- Leader: Paddy Devlin
- Founded: June 1978
- Dissolved: 1987
- Succeeded by: Labour '87
- Ideology: Democratic socialism
- Political position: Centre-left

= United Labour Party (Northern Ireland) =

Defunct political party in Northern Ireland

The United Labour Party was a minor political party in Northern Ireland.

The party was founded in June 1978 by Paddy Devlin, formerly of the Social Democratic and Labour Party (SDLP), and a group of former Northern Ireland Labour Party (NILP) members, including John Coulthard and Bob Kidd. Devlin had been expelled from the SDLP after accusing it of no longer being socialist, while the party viewed the NILP as having become sectarian.

The party held that the partition of Ireland could only be ended if endorsed by the majority of people in Northern Ireland, and called for legal changes to reduce the power of any future Northern Ireland Executive. It described its long-term aim as the establishment of a democratic socialist government in Northern Ireland, and aimed to achieve this through working with other labour groups throughout the British Isles, including the British Labour Party and Irish Labour Party.

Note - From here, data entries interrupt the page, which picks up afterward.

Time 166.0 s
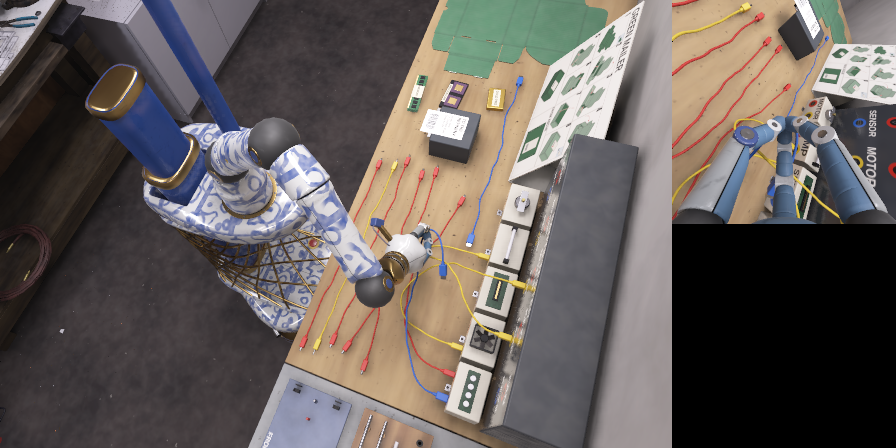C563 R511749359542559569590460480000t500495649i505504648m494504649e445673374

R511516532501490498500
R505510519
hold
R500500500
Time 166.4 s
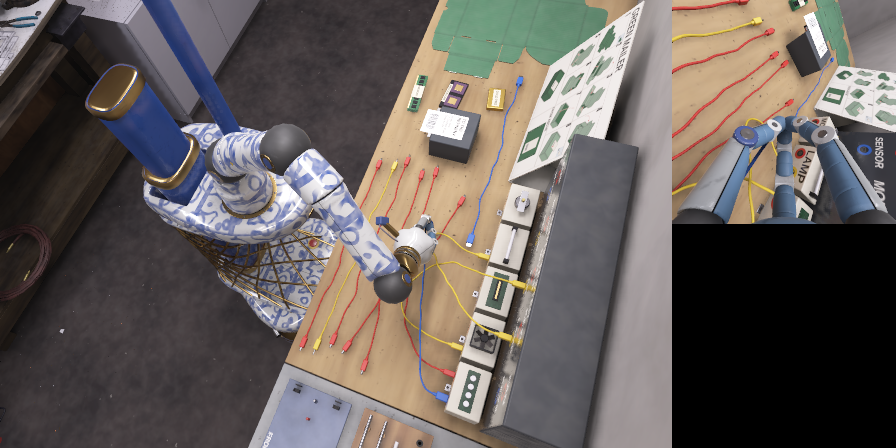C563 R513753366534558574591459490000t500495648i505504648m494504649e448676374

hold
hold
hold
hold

Devlin stood as a United Labour Party candidate in the 1979 European Parliament election but polled just 6,122 first preferences (1.1% of those cast) and thereby lost his deposit. In the same year, Kidd stood for the party in South Antrim at the UK general election, winning 2.6% of the votes. The party's only other contest was Brian Caul, who stood in the 1982 Belfast South by-election, winning just 0.7% of the votes cast.

In 1987, the group joined with the NILP and other small groups to form the Labour '87 coalition.